Buildpacks : Transform Application Source Code to OCI images without Docker Files

Posted in Recipe on October 26, 2022 by Venkatesh S ‐ 3 min read


Introduction to Cloud Native Buildpacks

It is a common practice for all of us to write our own docker files to create containers of our applications. May be sometimes you might have wondered how the PAAS platforms like heroku, openshift, VMware Tanzu and many others containerize the applications into container images without you having to explictly do anything. If you want to do the similar magic, this post will provide you with some insights.

Welcome to the magical world of buildpacks. Buildpacks were first conceived by Heroku in 2011. Since then, they have been adopted by Cloud Foundry and other PaaS such as Google App Engine, Gitlab, Knative, Deis, Dokku, and Drie.

With buildpacks, you can transform your application source code into container images directly that can run on any cloud. You don’t need to write any docker files explicitly. All you need is your source code. The tool automatically and magically transforms your source code into cloud native OCI container image that can later be deployed on any cloud platforms or run locally using docker. This is as shown in the representation below.

intro

This post begins with an end. All you need is just 2 steps.

  • Ensure that you have the source code for your application.
  • Build the container images using buildpacks with just “pack” command.

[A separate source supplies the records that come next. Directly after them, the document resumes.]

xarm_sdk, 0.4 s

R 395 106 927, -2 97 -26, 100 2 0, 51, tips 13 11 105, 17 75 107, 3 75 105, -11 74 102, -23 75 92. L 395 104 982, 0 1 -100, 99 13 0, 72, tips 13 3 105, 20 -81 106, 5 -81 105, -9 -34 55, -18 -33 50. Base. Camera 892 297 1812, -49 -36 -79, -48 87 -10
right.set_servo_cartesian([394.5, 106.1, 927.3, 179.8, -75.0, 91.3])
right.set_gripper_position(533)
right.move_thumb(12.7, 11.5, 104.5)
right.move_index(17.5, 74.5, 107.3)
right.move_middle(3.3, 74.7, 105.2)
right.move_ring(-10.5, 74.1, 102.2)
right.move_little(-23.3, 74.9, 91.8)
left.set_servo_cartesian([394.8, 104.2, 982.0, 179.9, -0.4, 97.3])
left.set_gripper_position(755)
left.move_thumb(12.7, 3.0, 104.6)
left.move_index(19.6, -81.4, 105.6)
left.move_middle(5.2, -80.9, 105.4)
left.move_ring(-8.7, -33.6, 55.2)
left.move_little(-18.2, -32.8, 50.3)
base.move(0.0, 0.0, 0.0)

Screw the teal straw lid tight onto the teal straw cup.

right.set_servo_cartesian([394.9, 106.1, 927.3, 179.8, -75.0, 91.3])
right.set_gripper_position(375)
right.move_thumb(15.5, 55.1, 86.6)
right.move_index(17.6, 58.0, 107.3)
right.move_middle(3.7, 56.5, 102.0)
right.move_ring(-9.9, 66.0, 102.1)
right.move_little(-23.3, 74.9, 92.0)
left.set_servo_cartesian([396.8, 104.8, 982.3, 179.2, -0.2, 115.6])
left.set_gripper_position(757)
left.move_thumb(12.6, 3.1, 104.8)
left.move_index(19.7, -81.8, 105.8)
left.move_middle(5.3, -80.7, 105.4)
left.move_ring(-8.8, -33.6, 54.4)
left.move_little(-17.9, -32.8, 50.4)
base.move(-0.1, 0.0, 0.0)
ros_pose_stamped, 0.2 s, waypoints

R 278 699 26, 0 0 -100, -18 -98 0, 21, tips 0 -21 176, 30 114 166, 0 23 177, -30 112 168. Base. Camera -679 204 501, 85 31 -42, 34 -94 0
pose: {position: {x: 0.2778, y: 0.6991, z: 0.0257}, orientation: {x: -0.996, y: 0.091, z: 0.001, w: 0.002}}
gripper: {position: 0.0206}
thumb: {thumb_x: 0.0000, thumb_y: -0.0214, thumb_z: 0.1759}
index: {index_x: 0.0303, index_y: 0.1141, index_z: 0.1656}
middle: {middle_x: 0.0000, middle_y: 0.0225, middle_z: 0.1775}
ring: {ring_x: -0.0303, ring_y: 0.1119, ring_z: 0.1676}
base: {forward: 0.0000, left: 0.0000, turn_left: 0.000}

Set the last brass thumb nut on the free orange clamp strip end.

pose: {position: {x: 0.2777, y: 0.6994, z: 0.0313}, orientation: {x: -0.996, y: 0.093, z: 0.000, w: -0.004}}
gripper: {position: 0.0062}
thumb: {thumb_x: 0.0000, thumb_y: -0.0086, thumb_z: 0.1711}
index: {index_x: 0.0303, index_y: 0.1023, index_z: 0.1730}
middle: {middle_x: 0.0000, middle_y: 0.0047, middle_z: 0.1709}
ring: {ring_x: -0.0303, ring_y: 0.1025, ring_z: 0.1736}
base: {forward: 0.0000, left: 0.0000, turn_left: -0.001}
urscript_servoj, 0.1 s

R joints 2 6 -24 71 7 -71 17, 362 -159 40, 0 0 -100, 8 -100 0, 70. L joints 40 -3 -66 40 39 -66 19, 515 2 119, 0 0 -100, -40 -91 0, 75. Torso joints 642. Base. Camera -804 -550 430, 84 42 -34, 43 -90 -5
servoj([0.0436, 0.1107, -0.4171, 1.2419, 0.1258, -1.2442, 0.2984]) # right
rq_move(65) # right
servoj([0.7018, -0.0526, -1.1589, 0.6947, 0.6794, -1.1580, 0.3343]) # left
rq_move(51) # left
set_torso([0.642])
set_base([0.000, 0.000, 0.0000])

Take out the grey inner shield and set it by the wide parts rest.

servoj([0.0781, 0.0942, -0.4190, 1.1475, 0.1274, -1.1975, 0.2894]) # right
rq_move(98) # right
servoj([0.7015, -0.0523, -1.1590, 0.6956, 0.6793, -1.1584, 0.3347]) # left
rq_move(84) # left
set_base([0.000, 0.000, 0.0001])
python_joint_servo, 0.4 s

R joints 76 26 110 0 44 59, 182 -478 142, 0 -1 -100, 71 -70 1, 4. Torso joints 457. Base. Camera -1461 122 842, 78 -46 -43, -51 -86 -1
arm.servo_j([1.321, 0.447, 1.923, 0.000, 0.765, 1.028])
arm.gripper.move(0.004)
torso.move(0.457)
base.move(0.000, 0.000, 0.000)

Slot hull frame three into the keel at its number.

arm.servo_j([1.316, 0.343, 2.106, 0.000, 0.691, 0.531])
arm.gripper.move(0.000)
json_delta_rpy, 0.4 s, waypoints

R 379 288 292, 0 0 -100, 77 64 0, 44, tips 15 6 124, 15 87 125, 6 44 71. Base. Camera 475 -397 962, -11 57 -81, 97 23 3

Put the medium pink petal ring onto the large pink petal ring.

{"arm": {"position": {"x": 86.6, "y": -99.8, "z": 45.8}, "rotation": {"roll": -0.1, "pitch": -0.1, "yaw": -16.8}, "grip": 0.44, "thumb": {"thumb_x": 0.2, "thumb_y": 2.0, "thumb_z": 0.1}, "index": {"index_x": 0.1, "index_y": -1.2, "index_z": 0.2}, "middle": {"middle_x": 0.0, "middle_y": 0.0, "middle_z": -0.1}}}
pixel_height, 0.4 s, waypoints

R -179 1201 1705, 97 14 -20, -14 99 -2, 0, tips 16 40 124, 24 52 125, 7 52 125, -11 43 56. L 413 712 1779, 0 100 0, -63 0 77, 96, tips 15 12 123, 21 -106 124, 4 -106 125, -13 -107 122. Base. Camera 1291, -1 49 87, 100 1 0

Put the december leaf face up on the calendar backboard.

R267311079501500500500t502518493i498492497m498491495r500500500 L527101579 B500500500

This will containerize your source code.
    pack build my-project  --builder packetobuildpacks/builder:full
    

Why Cloud Native Buildpacks?

  • Control - Balanced control between App Devs and Operators.
  • Compliance - Ensure apps meet security and compliance requirements.
  • Maintainability - Perform upgrades with minimal effort and intervention.

Features of the platform

Here are some of the significant features of this platform.

  • Auto detection - Images can be built directly from application source without additional instructions.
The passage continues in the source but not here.